Alfred Floegel was born in Leipzig, Germany, in 1894 and went to sea in 1912, working on the ship as a painter.[5] He arrived in New York in 1914 and stayed on, with the aim to become an artist. His son Alfred Jr. notes, “In the early years he whitewashed apartments when people moved out. Realize, he came to this country with no money, did not know anyone, could not speak the language. He was being sued by his landlord for back rent when he got this letter“[4]… Referring to notification of a fellowship for him from the American Academy in Rome[5].

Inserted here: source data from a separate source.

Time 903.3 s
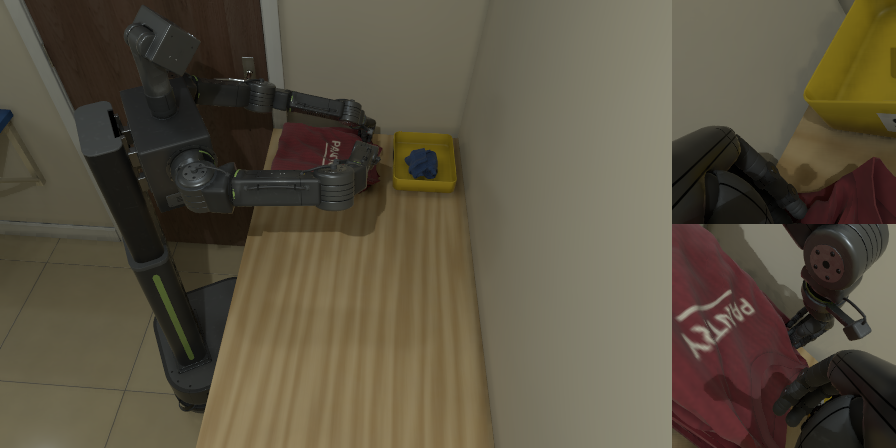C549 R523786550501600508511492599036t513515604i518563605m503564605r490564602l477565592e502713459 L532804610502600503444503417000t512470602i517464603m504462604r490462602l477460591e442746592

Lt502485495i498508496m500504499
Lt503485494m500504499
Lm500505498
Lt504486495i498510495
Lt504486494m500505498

Afterwards he met some success as an artist in the USA and Europe, but fell again onto hard times in the Great Depression. Fortunately, FDR’s New Deal launched several projects to support the arts and employed jobless artists.  Floegel’s work began under the Civil Works Administration as a Public Works of Art Project (PWAP) [3]. The Federal Art Project (under the Works Progress Administration, WPA) took over in 1935 because (as WPA head Harry Hopkins said) “artists have to eat too” and, according to Roosevelt’s way of thinking, it was better to pay people to do useful work than to put them on “home relief” (i.e. welfare).  In those days, art (painting, sculpture, music, drama, even puppetry) were considered useful and thousands of artists were employed by the CWA, WPA and Treasury arts programs [1, 2].

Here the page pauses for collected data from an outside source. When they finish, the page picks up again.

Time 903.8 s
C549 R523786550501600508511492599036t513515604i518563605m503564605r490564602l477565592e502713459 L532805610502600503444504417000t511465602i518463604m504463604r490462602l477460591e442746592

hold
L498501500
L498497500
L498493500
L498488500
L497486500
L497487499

Floegel won the Prix de Rome in Visual Arts in 1925 [7] and had works installed in many buildings in the USA including the New Jersey Bell Telephone building in Newark [8], the Eastman School of Music in Rochester NY[4], the Hall of Graduate Studies at Yale University [9], and various churches. He died in Rochester NY in 1976.


Source notes

1 Federal Art Project, Photographic Division collection ... 1935-1942, Archives of American Art at the Smithsonian Institution.
2 From the Principal, The Clinton News, Wedesday June 3, 2015, p.3.
3 Section of Proposed Mural for De Witt Clinton H.S., Bronx Home News, March 25th, 1934.
4 Handwritten note from Alfred Jr. left with Santiago Taveras, Principal of DeWitt Clinton High School, 2015.
5 Rent Law Helped Artist to Win Prize, New York Times, June 19, 1922.
6 Floegel, Alfred Ernst (1894-1976), American Academy in Rome website.
7 List of Fellows of the American Academy in Rome 1896-1970, Wikipedia.
8 National Register of Historic Places, Registration Form: New Jersey Bell Headquarters Building, February 8, 2005.
9 Academic Cosmos, Yale Last Look, March/April 2007.

10 Bronx school paints over famous New Deal-era mural, NY Daily News, June 10, 2018, accessed June 11, 2018.

11 New York Times, ( accessed June 17, 2018.

12 NBC New York, (, accessed June 17, 2018.


Project originally submitted by Frank da Cruz on April 10, 2013.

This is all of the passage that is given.